Gord – Too often the chapters of the Vancouver story are not very complete, especially outside the downtown peninsula, since nobody with thorough insider knowledge has yet attempted to write it. (Hint-hint, Ray S., Larry B., Ann Mc. and Brent T.)
So I’m going to attempt to give credit where it is due for the success of the Kingsway and Knight Centre Implementation Program, strictly from a (former) City Hall insider’s perspective. Trish French was the very effective manager of this program, overseeing the housing element work done very effectively by the talented Patricia St. Michel (Not so incidentally, Patricia is one of the very few remaining urban designers left in the COV, which has seen a fast exodus of key talent in recent years.)

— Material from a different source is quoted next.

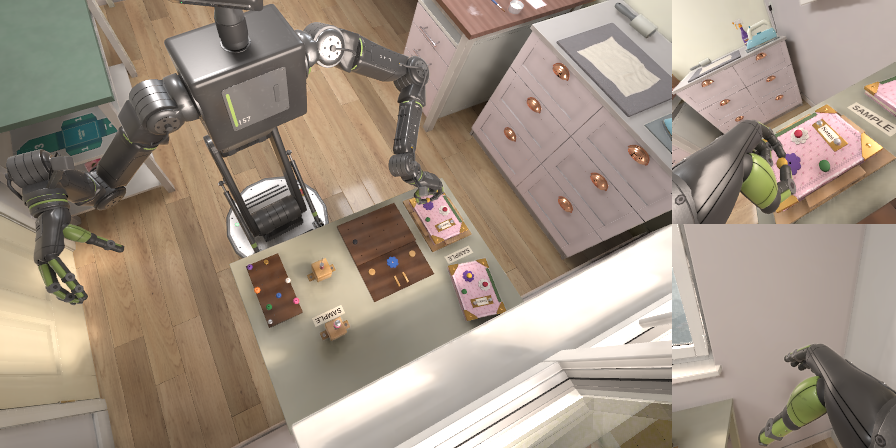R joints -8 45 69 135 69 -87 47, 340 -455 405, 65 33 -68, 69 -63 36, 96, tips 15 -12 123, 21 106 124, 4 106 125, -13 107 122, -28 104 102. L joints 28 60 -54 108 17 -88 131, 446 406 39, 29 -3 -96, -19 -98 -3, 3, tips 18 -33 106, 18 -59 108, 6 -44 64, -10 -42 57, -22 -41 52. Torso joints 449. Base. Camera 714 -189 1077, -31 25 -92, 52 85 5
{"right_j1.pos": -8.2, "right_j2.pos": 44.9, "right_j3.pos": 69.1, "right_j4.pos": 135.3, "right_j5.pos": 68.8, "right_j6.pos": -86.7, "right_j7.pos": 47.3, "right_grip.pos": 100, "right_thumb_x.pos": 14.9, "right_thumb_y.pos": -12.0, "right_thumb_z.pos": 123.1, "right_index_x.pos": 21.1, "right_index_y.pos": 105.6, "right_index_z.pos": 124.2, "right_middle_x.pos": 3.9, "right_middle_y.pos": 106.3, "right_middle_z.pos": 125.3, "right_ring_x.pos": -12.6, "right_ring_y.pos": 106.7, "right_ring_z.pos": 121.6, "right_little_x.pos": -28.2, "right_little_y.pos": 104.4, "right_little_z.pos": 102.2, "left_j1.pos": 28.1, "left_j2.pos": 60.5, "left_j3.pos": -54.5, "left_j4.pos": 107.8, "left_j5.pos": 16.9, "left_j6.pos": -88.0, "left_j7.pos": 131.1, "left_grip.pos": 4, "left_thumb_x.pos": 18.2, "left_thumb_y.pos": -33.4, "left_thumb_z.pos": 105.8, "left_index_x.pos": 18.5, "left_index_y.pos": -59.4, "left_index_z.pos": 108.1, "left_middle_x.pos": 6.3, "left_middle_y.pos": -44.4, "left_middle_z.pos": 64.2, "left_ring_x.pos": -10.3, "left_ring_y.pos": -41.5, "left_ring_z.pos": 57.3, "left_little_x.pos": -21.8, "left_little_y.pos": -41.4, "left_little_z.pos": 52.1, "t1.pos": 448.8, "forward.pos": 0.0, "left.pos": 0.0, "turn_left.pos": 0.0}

Along with former Engineer Melina Scholefield, I co-led the staff team concerned with the public realm, streetscape and public art element. The key takeaway for the latter was joint leadership by Engineering and Urban Design.
Each of these two key elements involved committed and engaged community working groups you’ve noted in your piece, meeting bi-weekly and working within a consensus model. The implementation part of the program took about two years, not ten, BTW. (The Community Vision program was a few years earlier and there was a time gap in order to allow some of the same personnel to work on the Millennium Line.)
The housing element in particular is noteworthy in the current discussion, given the success of the close community collaboration, its willingness to densify gently and incrementally, all based on significant attention to the relevant and appropriate form and character of infill development and small-scale redevelopment, again undertaken primarily by Ms. St. Michel. This work ultimately resulted in the RT-10 and RT-11 zoning categories and their attendant design guidelines, which are worthy references for others to consider in similar lower density neighbourhoods.
Thank you for allowing me the opportunity to pass along a few inside tidbits and kudos.
Author
Frank
Thank you so much for taking the time to document this and give credit. I too wish there was more of this.
BTW, was the Knight and Kingsway complex part of the program, or a separate project?